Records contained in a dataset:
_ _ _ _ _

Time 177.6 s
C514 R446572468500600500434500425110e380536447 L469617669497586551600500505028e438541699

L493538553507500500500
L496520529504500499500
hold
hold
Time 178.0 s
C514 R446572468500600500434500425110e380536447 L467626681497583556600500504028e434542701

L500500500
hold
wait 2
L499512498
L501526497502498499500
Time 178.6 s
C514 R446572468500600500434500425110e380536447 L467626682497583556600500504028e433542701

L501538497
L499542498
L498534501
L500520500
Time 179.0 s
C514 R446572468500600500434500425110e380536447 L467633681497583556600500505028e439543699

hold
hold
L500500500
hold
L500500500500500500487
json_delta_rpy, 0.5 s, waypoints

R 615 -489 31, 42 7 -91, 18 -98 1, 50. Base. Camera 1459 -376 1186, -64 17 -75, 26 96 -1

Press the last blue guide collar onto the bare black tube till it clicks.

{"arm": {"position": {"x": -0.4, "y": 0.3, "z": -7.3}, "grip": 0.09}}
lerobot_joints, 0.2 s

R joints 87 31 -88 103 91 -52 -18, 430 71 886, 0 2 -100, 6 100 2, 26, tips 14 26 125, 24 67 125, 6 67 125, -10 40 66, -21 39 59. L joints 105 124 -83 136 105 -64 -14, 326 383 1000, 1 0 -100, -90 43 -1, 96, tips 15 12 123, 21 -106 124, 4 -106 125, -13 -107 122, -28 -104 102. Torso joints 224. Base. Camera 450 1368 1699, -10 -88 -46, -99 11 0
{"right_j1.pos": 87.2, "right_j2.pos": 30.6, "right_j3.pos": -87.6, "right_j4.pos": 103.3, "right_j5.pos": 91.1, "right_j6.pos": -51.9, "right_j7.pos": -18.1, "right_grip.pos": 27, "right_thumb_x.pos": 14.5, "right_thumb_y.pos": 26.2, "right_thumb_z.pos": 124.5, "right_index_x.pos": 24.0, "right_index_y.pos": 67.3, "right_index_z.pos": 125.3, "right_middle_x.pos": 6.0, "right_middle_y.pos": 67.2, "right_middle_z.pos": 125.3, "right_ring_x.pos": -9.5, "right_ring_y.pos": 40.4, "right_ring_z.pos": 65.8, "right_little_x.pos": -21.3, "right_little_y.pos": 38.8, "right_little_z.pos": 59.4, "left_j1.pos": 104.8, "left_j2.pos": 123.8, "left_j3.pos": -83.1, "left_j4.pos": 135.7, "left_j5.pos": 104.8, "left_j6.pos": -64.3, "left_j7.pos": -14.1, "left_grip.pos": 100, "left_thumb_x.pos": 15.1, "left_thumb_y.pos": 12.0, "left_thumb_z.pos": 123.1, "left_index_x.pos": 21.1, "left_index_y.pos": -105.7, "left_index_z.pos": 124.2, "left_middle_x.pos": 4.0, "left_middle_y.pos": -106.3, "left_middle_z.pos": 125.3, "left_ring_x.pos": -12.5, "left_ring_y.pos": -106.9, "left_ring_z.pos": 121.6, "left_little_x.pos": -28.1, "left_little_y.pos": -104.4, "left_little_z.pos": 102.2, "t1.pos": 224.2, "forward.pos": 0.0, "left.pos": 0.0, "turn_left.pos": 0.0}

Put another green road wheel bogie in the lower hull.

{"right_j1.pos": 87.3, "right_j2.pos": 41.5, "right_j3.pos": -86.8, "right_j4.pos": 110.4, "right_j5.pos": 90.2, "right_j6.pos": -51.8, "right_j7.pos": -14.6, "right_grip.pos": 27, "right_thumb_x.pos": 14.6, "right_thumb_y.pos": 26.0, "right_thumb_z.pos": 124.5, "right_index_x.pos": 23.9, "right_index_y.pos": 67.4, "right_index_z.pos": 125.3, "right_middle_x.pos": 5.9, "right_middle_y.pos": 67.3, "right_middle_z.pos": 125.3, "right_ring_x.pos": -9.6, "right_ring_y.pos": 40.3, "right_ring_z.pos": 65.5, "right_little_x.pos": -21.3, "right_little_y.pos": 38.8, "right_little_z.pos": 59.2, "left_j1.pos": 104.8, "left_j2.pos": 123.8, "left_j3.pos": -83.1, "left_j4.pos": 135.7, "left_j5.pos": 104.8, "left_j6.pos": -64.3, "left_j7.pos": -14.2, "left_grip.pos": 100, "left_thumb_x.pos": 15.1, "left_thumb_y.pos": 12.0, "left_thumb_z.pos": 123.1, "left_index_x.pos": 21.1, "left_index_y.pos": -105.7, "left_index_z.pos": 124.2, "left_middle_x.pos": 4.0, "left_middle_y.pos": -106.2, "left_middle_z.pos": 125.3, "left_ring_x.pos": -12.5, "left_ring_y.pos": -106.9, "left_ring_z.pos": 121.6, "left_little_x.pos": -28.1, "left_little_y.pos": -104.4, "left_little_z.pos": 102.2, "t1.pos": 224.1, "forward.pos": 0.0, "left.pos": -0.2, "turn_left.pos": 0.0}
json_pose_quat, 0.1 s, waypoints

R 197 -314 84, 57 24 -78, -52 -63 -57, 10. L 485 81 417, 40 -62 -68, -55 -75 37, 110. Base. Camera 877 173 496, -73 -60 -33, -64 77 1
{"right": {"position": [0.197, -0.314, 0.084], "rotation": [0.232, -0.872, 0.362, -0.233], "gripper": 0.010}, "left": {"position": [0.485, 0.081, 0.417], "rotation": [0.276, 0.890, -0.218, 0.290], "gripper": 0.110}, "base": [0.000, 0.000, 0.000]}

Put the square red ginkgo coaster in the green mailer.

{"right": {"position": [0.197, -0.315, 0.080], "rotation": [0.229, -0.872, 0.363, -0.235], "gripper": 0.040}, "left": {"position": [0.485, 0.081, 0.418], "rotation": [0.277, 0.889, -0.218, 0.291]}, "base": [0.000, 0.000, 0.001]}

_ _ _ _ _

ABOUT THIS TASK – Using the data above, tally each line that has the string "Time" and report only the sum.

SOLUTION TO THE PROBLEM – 4